Aoife O’Donoghue (Durham Law School)
The publication of the UK’s Approach to the Northern Ireland Protocol is not a moment of clarity. Those wanting detail on how Northern Ireland will fit into the UK and EU’s future trade relations with each other and the rest of the world are not given much beyond what we already knew about the UK’s position on implementing a document it has already agreed. The language in the document both plays down the significance of some clear international trade and Ireland/Northern Ireland Protocol requirements and reemphasises some new found red lines, such as no EU Office or presence in Belfast or elsewhere in Northern Ireland.
One of the obvious tropes that the document repeats is that times have changed since they signed the Withdrawal Agreement. Paras 9 – 11 discuss Covid-19, New Decade, New Approach and the return of the Northern Ireland Executive. Although it might appear slightly conspiratorial to suggest that this is preparing for the invocation of Article 62 of the Vienna Convention on the Law of Treaties on Fundamental Change of Circumstances, this is not the first within Brexit that this possibility has been raised. If this is the intention, I would reiterate what I argued at the time, Article 62 is an extremely high bar, and even Covid-19 is unlikely to meet that standard. Trade continues and economic downturns are always a possibility. The return of the Northern Ireland Executive was hardly unforeseeable; indeed the Protocol assumed a functioning Assembly.

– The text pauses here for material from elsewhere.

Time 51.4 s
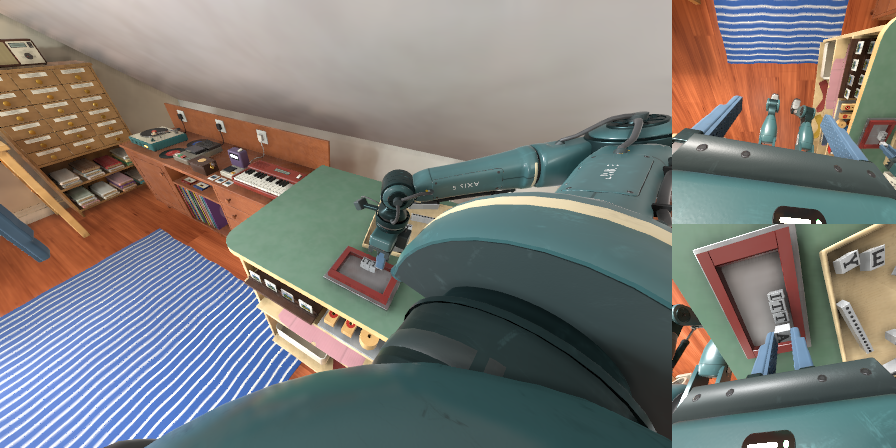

Much of the document is dedicated to repeatedly emphasising that any paperwork will be minimal and that there will be no new infrastructure built. This is a re-run of issues that have always been at the centre of debate on Northern Ireland and Brexit. However, this would require the UK to accept free movement of goods from the EU into Britain via Northern Ireland. While it is possible, the UK may accept this – on the basis that the percentage would be small given the geographical costs, this underplays the new infrastructure built to connect Ireland – it does not consider whether this would impact on any future trade agreements with other states.
It would be possible for goods to enter the UK via Northern Ireland and sold on to US or Japan via the UK’s FTA with them, this is unlikely to be acceptable to these prospective trade deal partners. The UK also seems to consider, under para 31, that very little documentation is required for goods moving from Britain to Northern Ireland. This will not be acceptable to the EU; protection of the EU Single market has always been one of its core aims. There is also little detail on how the UK envisages the regulation of VAT operating. In short, the practicalities are missing. There is a return to technological solutions (now packaged as ‘sophisticated data’), in para 28, but again no practical information.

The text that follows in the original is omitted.